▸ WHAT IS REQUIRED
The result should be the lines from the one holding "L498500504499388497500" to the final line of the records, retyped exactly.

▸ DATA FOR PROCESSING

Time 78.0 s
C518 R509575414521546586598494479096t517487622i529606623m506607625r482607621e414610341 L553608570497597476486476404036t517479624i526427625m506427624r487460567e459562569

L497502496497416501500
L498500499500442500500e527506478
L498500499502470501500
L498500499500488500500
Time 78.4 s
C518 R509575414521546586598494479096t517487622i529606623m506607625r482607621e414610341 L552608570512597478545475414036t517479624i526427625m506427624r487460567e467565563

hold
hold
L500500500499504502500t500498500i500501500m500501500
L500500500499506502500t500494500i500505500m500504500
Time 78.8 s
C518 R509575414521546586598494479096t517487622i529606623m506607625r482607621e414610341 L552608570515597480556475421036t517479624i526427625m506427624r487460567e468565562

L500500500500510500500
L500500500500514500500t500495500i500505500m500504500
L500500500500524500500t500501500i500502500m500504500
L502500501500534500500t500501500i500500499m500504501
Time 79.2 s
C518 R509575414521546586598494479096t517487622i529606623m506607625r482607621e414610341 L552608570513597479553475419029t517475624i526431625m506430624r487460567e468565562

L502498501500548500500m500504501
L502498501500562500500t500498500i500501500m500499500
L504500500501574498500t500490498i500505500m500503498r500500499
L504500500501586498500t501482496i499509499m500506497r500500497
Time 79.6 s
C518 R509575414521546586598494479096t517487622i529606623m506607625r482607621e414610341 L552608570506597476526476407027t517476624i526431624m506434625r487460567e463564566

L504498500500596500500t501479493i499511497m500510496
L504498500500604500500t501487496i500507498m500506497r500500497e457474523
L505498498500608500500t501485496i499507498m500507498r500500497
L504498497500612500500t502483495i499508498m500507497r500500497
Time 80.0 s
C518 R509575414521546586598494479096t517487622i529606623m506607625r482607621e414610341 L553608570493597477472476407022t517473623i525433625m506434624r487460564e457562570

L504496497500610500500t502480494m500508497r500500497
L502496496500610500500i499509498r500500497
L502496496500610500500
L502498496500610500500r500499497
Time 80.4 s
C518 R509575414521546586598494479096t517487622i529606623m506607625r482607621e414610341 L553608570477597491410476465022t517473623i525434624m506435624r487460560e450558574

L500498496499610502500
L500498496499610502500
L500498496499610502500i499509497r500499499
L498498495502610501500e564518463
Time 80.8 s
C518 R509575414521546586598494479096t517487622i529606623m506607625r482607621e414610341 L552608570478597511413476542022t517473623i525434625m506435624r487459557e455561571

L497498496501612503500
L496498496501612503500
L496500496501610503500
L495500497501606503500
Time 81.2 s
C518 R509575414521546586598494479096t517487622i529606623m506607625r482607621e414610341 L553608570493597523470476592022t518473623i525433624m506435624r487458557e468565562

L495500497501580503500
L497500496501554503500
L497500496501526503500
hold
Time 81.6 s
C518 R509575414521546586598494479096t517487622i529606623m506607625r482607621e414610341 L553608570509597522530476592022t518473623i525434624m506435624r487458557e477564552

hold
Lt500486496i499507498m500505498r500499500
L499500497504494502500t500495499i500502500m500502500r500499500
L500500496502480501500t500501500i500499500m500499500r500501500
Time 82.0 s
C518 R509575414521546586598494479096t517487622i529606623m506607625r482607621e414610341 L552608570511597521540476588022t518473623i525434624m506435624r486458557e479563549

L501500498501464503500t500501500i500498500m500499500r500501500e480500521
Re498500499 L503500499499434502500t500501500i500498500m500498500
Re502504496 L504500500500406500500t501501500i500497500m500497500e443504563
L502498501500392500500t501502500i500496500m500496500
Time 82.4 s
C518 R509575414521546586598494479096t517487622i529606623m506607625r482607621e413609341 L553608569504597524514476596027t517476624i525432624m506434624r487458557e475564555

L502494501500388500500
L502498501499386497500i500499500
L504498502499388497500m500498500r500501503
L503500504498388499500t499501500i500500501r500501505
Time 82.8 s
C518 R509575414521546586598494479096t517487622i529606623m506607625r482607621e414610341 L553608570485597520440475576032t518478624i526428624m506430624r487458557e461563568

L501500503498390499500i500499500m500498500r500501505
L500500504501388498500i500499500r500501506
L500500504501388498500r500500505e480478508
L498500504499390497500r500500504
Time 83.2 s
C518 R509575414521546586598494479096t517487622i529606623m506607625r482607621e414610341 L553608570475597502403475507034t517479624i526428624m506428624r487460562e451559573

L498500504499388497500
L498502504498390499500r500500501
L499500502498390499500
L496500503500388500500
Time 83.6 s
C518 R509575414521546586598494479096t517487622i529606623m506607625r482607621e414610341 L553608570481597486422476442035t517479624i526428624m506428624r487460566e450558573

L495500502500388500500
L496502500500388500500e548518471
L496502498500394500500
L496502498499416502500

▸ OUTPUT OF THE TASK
L498500504499388497500
L498502504498390499500r500500501
L499500502498390499500
L496500503500388500500
Time 83.6 s
C518 R509575414521546586598494479096t517487622i529606623m506607625r482607621e414610341 L553608570481597486422476442035t517479624i526428624m506428624r487460566e450558573

L495500502500388500500
L496502500500388500500e548518471
L496502498500394500500
L496502498499416502500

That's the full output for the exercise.